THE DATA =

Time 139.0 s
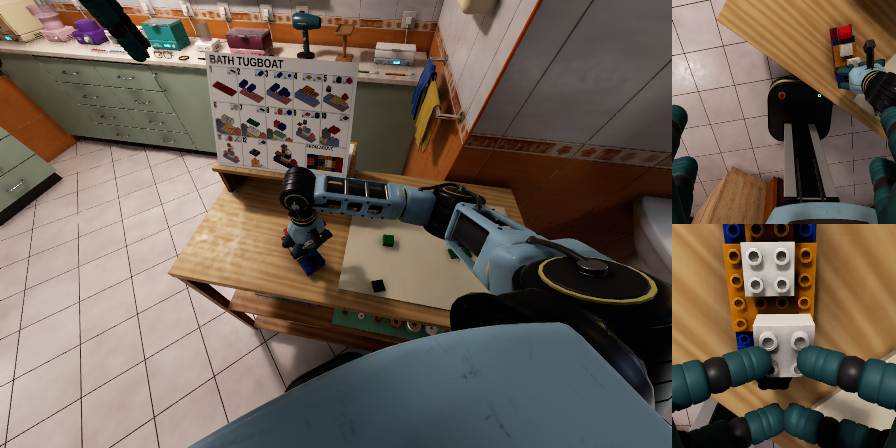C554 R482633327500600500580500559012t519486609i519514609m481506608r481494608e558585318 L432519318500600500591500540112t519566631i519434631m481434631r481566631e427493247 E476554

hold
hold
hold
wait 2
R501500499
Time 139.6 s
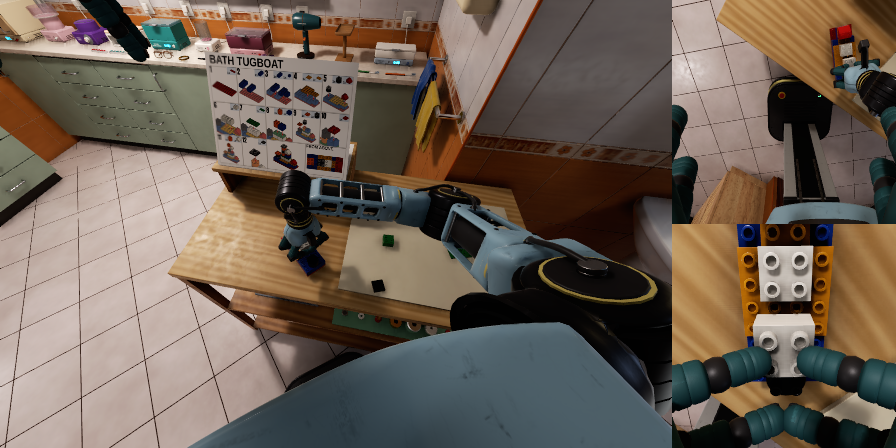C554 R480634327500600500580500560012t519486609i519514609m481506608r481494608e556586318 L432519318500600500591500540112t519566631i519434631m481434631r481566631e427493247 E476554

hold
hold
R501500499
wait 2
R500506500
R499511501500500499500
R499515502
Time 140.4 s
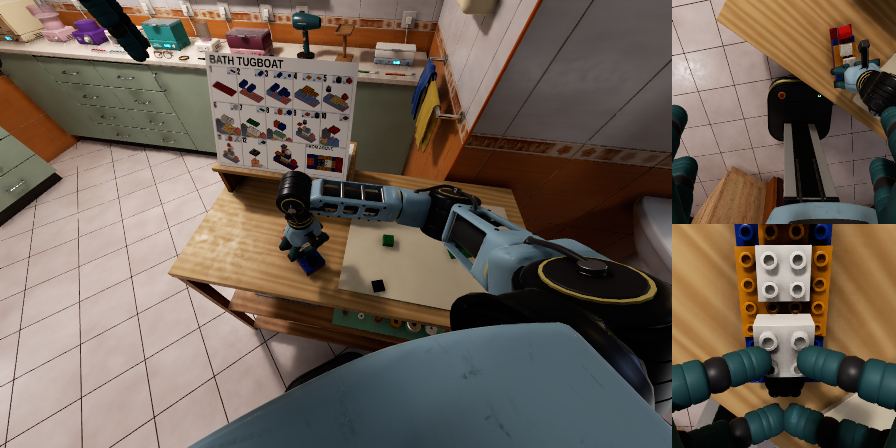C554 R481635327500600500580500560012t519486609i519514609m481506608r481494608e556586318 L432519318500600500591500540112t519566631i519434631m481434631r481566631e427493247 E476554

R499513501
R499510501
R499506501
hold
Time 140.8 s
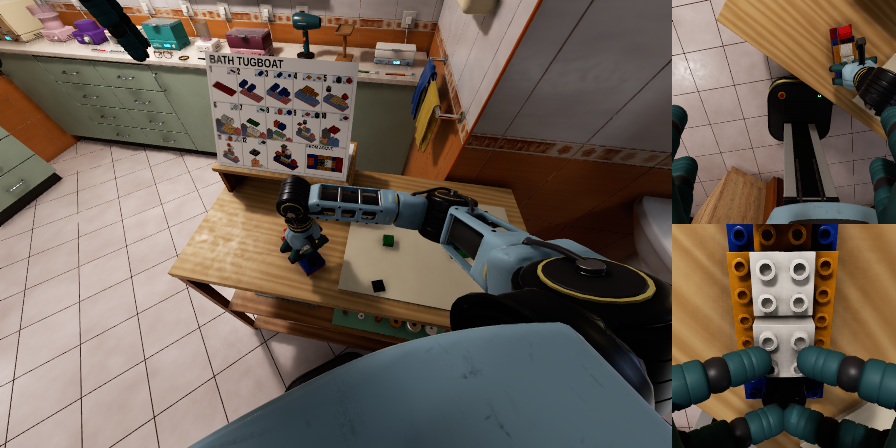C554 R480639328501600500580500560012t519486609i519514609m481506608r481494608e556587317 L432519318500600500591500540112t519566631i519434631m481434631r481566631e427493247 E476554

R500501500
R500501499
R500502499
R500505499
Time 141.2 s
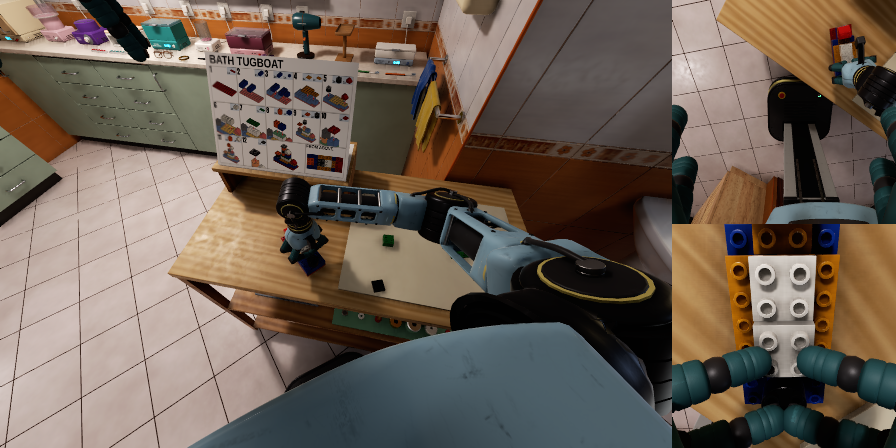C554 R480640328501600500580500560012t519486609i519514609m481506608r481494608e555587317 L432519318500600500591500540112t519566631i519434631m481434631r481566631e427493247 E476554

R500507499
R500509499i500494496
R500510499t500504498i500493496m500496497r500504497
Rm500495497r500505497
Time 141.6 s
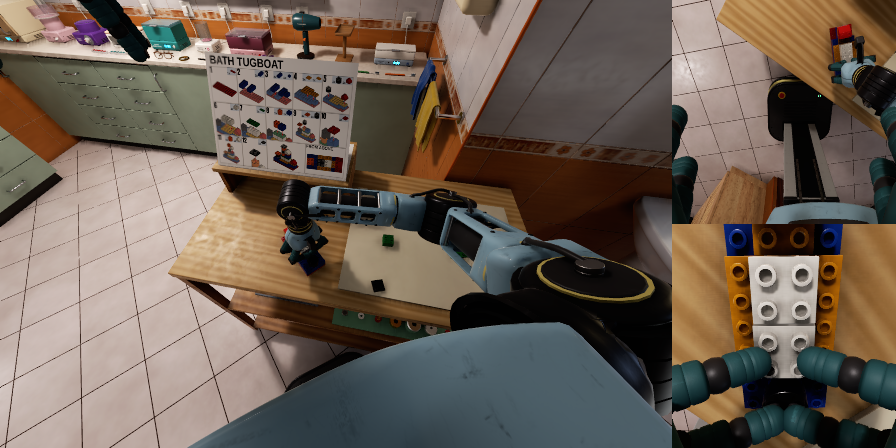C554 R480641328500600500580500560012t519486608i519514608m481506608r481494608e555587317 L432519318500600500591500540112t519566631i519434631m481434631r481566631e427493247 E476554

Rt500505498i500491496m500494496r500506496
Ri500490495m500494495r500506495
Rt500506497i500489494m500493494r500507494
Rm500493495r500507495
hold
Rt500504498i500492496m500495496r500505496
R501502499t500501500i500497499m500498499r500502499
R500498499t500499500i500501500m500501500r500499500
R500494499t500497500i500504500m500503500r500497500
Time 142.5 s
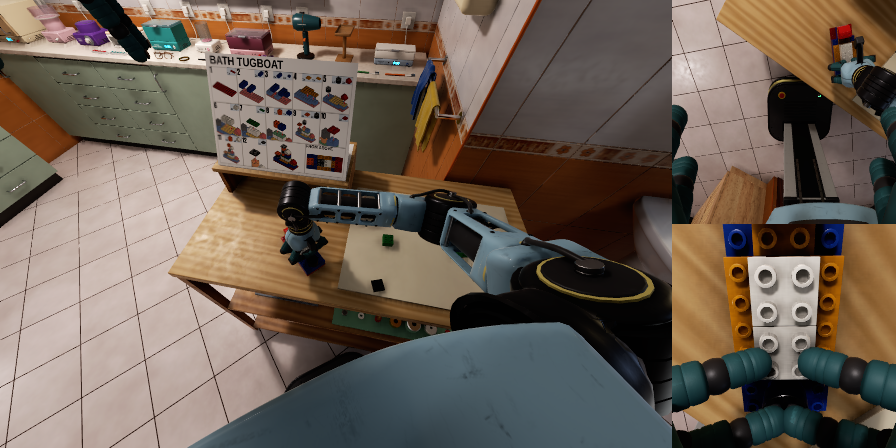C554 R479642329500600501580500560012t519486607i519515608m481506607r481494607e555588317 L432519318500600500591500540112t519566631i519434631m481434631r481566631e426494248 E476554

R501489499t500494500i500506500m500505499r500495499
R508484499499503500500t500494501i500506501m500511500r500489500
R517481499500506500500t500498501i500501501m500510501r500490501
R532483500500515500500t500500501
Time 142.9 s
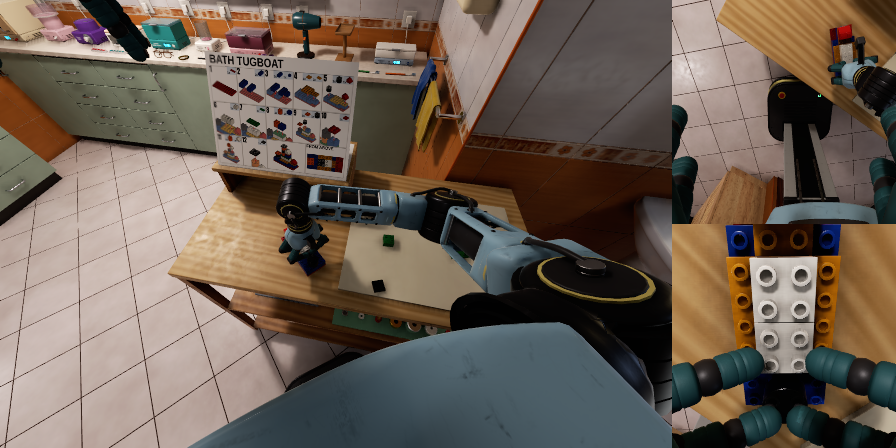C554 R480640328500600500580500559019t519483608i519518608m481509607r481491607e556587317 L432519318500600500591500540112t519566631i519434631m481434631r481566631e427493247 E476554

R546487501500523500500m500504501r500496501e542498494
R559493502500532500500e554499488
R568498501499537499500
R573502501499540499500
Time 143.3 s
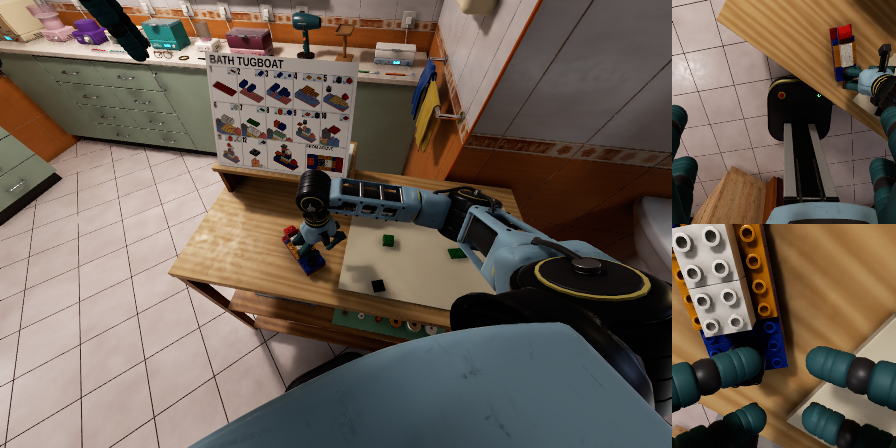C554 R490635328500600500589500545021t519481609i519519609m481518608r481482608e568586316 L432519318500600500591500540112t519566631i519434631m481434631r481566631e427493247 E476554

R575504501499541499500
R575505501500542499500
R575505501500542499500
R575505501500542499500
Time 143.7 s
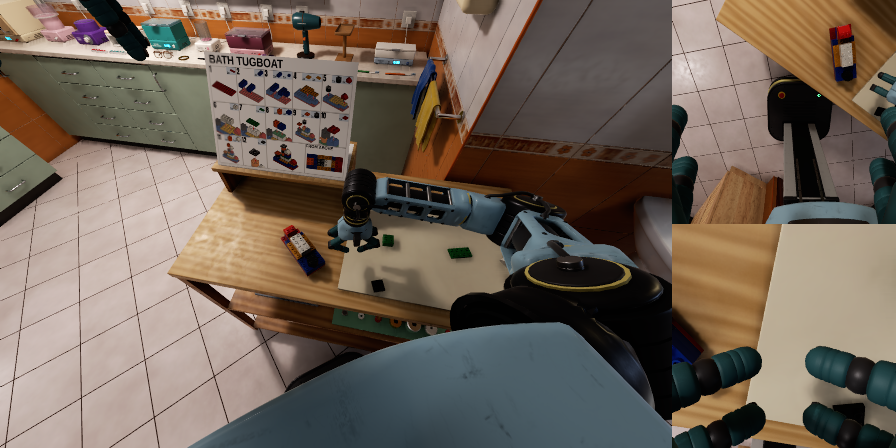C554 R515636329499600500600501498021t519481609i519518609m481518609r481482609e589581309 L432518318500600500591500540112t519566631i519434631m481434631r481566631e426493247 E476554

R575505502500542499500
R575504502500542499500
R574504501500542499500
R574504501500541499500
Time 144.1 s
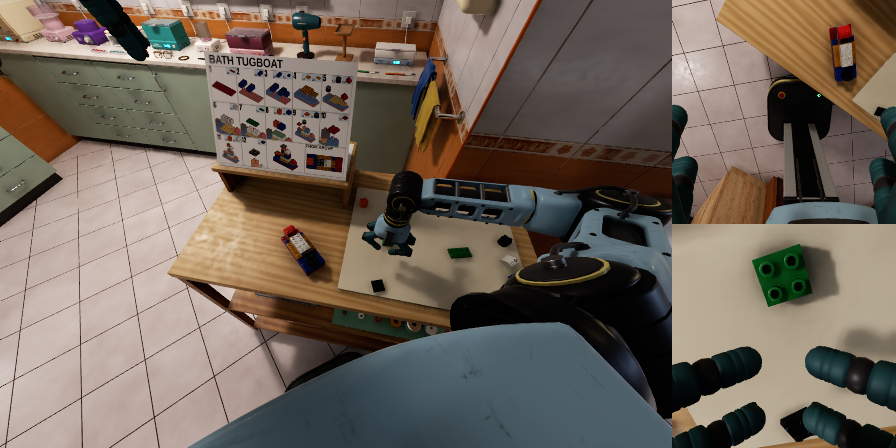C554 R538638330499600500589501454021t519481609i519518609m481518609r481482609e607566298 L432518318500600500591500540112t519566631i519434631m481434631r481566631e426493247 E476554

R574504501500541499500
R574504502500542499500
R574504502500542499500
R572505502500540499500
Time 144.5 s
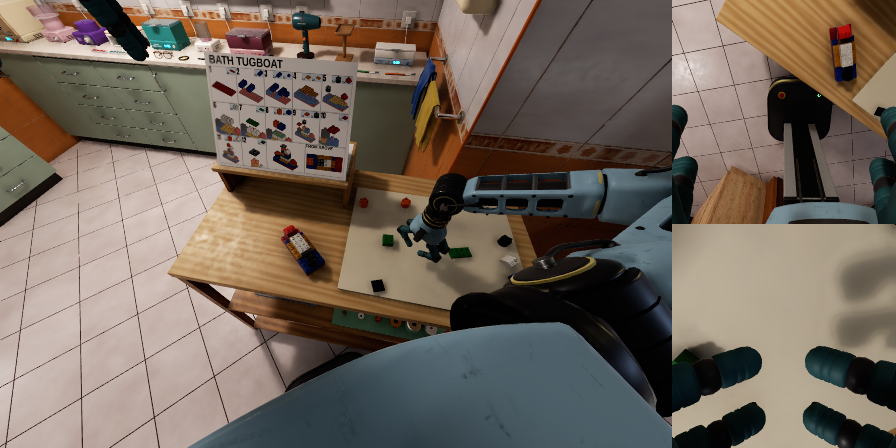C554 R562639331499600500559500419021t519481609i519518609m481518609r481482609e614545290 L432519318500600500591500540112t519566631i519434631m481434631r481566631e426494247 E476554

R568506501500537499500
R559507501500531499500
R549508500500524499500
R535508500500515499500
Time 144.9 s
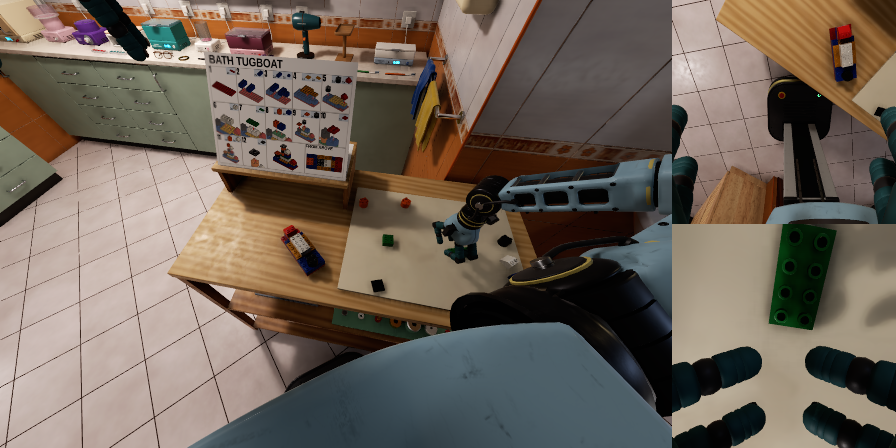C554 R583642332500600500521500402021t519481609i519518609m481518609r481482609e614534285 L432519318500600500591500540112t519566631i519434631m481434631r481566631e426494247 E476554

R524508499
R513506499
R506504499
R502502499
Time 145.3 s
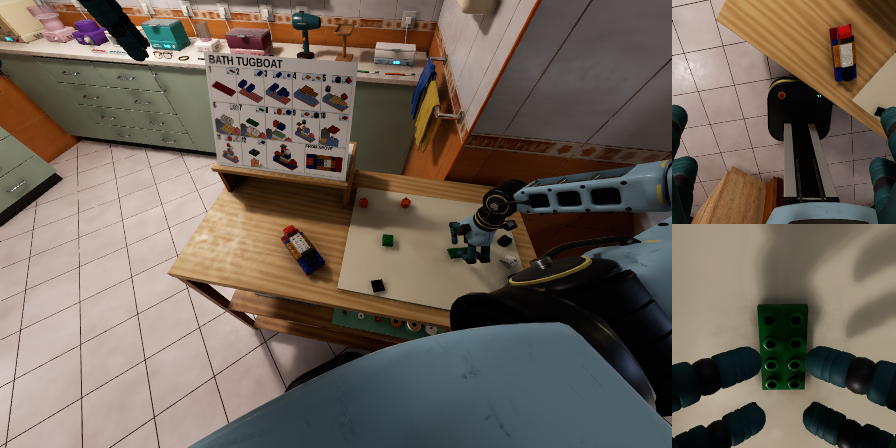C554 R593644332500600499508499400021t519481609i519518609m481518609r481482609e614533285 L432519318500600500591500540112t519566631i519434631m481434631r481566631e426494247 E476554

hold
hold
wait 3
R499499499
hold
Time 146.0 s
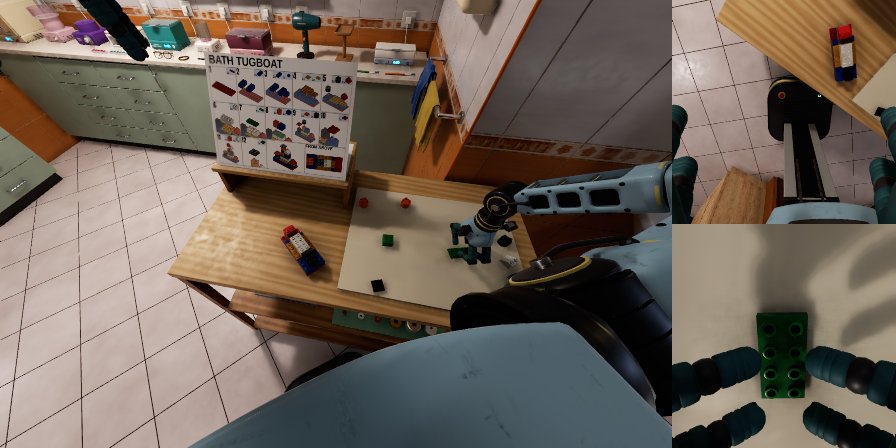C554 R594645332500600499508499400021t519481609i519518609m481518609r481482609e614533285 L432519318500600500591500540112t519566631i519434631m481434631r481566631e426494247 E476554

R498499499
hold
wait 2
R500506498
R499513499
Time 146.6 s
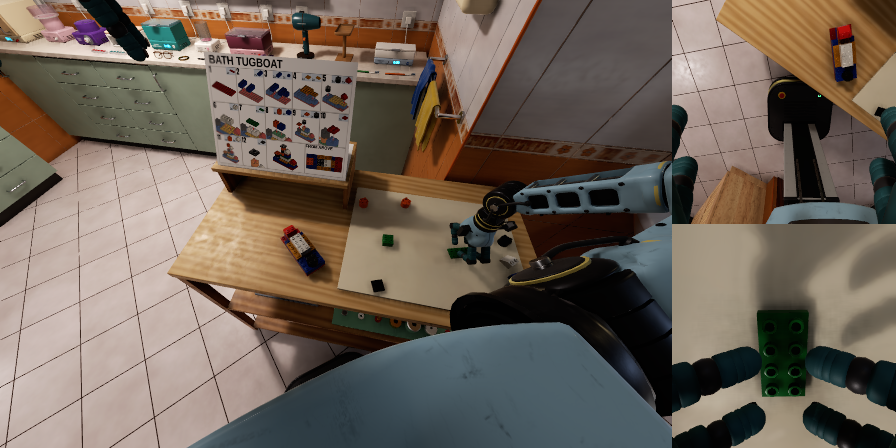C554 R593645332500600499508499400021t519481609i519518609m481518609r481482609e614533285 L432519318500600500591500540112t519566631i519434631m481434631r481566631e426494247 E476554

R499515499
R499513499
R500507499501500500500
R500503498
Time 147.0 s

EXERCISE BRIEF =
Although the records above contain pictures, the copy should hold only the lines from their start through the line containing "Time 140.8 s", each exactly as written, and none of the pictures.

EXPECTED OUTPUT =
Time 139.0 s
C554 R482633327500600500580500559012t519486609i519514609m481506608r481494608e558585318 L432519318500600500591500540112t519566631i519434631m481434631r481566631e427493247 E476554

hold
hold
hold
wait 2
R501500499
Time 139.6 s
C554 R480634327500600500580500560012t519486609i519514609m481506608r481494608e556586318 L432519318500600500591500540112t519566631i519434631m481434631r481566631e427493247 E476554

hold
hold
R501500499
wait 2
R500506500
R499511501500500499500
R499515502
Time 140.4 s
C554 R481635327500600500580500560012t519486609i519514609m481506608r481494608e556586318 L432519318500600500591500540112t519566631i519434631m481434631r481566631e427493247 E476554

R499513501
R499510501
R499506501
hold
Time 140.8 s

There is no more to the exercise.